The Missing Half of Programmatic
The intention of this article is to raise awareness among brand owners and their partners on the emerging trend of programmatic creativity. The article aims to provide a general understanding of the meaning of the term “programmatic creative”, its practical application, and its near-future roadmap.
What is Programmatic Creative?
Creative here means any advertising creative. Programmatic makes it the kind of creative that is represented as code, instead of visual assets. Examples of programmatic creative include conversational and other highly interactive ad experiences, that are not possible with conventional creatives. Programmatic creatives can be captive, valuable, and as interactive as is required for a given ad experience. Programmatic creatives can be delivered on all platforms; on display, mobile, video, social, and apps. Programmatic creatives can be delivered on all buying platforms and publisher ad servers, without changing anything else in the way programmatic campaigns currently work.
The premise of programmatic media has been and continues to be the computerization of buying and selling media. In other words, the value promise of programmatic media is to unlock efficiencies in buying and selling of media. It must not be confused with the broader term “programmatic advertising”, as programmatic media can at best represent no more than half of programmatic advertising.
Communication theory uses message-vehicle dichotomy to explain advertising. The message represents the advertising creative, and the vehicle represents the media. Whereas the message is about creating a communication, the vehicle is about delivering the created communication. The message is the realm of advertisers and their partners, and the vehicle is the realm of publishers and their partners. The message is commonly referred to as the “creative”, and the vehicle is commonly referred to as the “media.”
Since the invention of programmatic advertising in 2004, industry research and development have almost exclusively focused on the vehicle/media aspect of advertising.

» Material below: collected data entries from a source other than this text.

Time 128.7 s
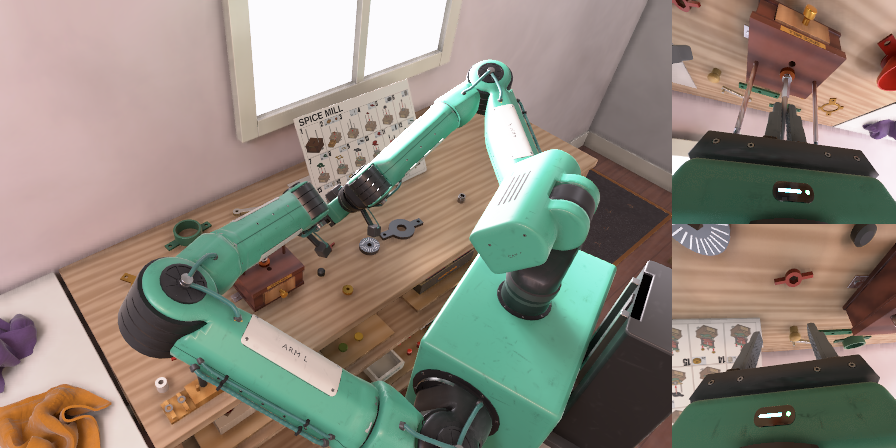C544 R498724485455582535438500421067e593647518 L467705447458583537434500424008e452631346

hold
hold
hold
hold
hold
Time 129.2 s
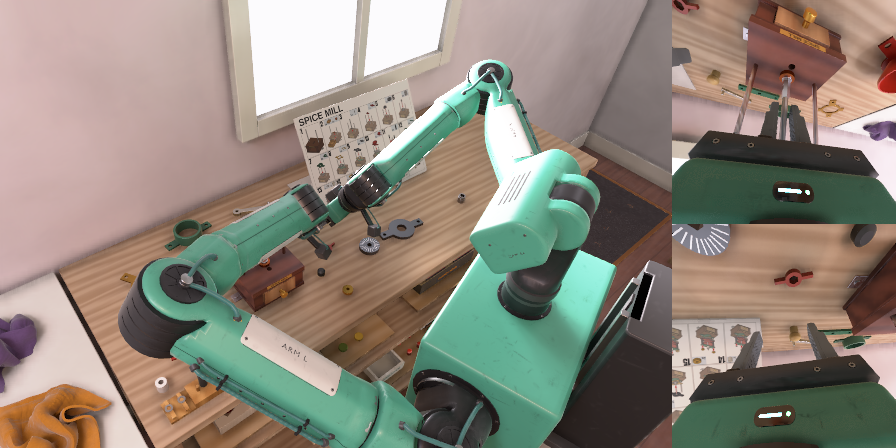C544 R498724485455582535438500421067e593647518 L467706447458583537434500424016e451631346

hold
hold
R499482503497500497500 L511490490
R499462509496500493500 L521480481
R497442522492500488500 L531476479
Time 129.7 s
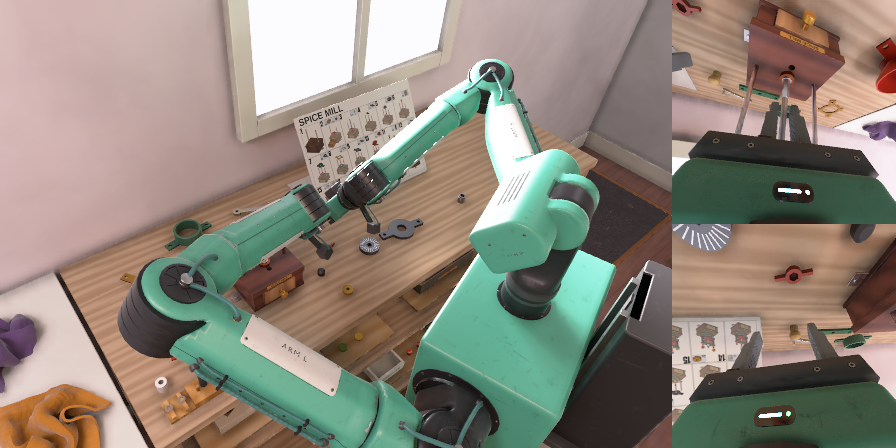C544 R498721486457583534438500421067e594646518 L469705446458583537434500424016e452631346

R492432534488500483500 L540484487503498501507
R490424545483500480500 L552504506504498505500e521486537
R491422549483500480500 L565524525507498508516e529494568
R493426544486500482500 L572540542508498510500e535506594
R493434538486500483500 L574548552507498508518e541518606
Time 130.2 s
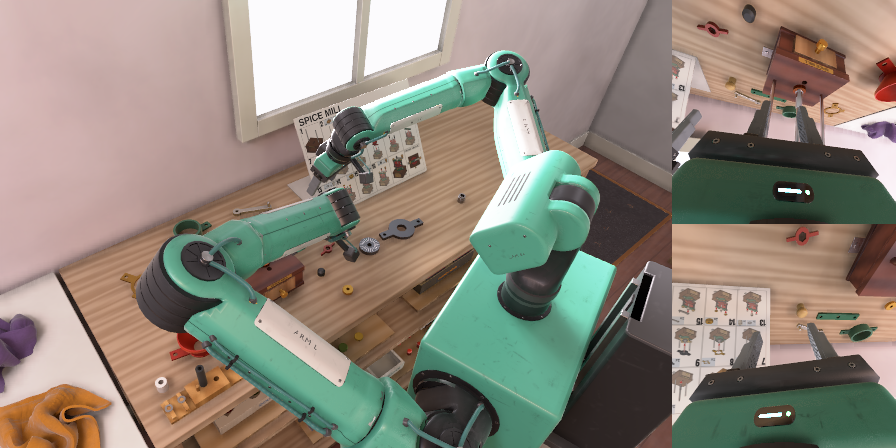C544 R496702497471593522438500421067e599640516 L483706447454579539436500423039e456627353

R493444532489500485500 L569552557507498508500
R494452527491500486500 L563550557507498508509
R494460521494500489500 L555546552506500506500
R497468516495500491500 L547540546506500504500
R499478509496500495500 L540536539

For a given process to be programmatic, it means that it is represented by a computer program. Moreover, its function can be readily performed by another computer program. Typically there is a protocol that certain computer programs share, and as a result, they can communicate with each other in a predictable way. For example, in the case of programmatic media, DSPs and Exchanges communicate with each other based on the OpenRTB standard. This process of making something programmatic can be referred to as computerization.
In the case of computerization of advertising creative, the objective is to represent the creative not through visual assets, but code. But the result might still look exactly the same. Such an approach permits everything possible with visual assets, everything possible with computer code, and the borderline magical synthesis of the two.
Computerization should not be confused with digitalization. Take a TV advertisement as an example. Digitalization focus on making the ad available for human consumption in a digital environment. Computerization also focuses on making the ad available for human consumption in a digital environment, but in a way that allows it to be entirely computer readable and operable.
There is a very simple way to understand this distinction. Digitalized entities behave like their pen and paper counterparts. You can store them, access them, render them (into view), and edit them. There is no way to extend their potential behavior. Computerized entities behave like vending machines. You have a way to insert a token, which gives you the right to operate the entity’s functions. In stark contrast to their digitalized counterparts, the potential behavior of computerized entities is infinitely extendable.
The basic principle is straightforward; everything possible with computer code becomes possible in a computerized system. A digital creative asset closely resembles a conventional print ad, but a computerized version of the same creative can readily adopt any imaginable interactivity or other feature to extend the ad experience.
On Pens, Papers, and Rocket-ships
To fully appreciate the opportunity with programmatic creative, we have to leap from thinking about advertising creatives as visual assets to thinking about advertising creatives as computer programs. Every imaginable visual asset is representable as a computer program. Conversely, no computer program, not even the simplest imaginable one, is representable by visual assets. Whereas digital versions of visual assets mark an end of an era of pen and paper approaches, computerized versions pave the way to a brave new world of creativity in advertising.